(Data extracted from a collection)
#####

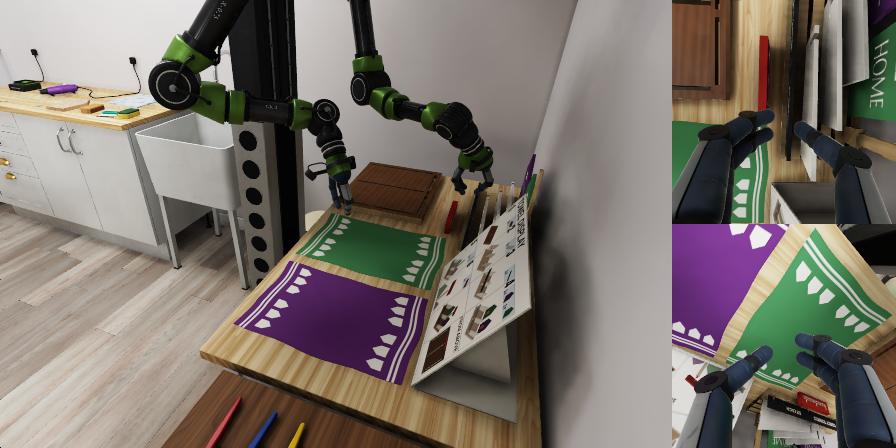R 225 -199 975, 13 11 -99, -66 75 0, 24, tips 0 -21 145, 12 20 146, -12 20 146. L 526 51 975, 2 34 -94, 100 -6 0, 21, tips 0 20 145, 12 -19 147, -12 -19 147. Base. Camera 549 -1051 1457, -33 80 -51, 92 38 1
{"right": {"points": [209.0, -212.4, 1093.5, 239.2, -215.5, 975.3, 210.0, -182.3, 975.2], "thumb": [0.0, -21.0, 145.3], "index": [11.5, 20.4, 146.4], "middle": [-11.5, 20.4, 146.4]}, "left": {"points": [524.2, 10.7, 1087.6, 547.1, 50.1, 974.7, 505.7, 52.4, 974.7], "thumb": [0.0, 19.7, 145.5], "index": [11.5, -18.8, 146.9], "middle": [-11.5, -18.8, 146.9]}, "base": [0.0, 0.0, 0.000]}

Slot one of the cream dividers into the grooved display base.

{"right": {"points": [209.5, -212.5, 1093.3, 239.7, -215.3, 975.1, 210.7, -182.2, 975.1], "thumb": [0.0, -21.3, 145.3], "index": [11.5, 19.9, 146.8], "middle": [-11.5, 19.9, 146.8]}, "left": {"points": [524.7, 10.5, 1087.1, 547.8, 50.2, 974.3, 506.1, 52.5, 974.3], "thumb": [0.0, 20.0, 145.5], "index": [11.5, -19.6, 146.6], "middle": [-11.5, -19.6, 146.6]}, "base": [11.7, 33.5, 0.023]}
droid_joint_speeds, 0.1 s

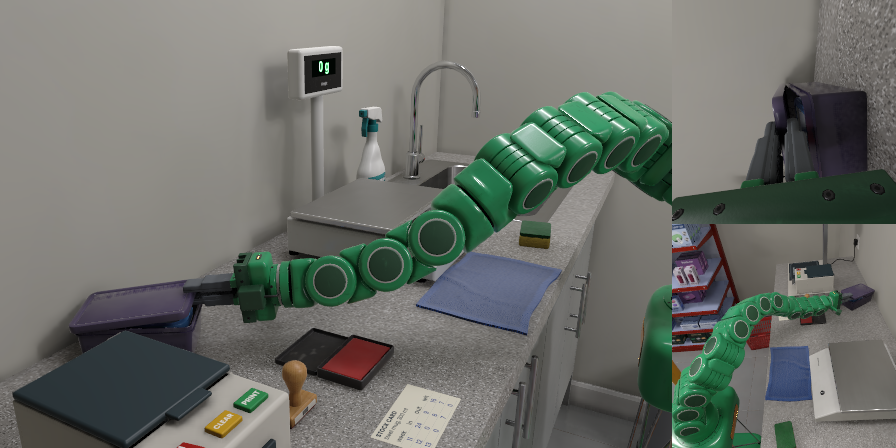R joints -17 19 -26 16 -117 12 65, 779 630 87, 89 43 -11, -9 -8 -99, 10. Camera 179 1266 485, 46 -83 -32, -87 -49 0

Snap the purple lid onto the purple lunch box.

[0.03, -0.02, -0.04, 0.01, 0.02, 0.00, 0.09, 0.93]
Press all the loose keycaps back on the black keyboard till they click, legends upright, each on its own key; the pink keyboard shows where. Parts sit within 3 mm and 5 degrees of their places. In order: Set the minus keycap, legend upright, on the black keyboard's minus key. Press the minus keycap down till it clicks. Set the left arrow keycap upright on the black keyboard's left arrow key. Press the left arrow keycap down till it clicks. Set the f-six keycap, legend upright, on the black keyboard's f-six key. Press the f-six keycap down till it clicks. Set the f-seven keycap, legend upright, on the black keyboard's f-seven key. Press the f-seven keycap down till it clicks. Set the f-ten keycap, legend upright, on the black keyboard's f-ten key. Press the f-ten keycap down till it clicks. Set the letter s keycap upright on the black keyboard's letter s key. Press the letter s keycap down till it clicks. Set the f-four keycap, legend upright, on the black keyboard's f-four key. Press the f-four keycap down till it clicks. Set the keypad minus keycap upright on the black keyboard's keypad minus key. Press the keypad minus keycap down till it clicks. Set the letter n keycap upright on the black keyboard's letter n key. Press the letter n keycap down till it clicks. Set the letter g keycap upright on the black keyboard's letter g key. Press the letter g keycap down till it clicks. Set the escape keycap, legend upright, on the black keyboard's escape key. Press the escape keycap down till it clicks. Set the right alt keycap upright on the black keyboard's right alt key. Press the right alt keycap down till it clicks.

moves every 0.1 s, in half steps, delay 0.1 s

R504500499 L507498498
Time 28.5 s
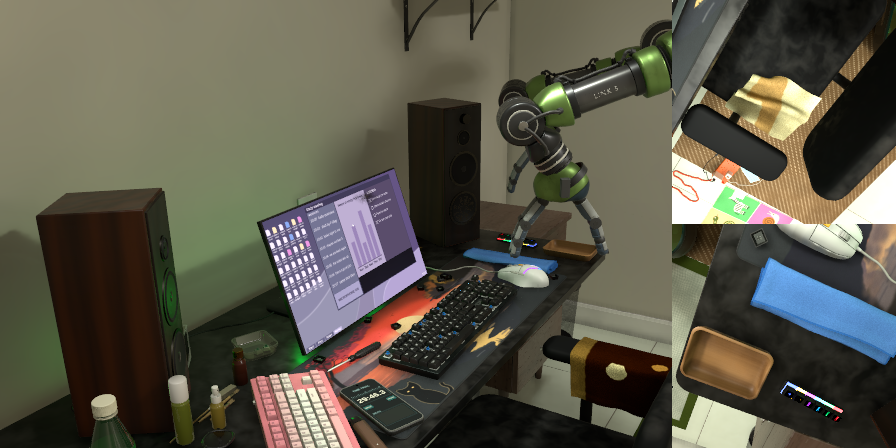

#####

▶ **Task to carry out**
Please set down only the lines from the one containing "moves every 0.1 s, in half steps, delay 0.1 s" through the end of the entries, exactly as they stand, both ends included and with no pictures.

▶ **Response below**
moves every 0.1 s, in half steps, delay 0.1 s

R504500499 L507498498
Time 28.5 s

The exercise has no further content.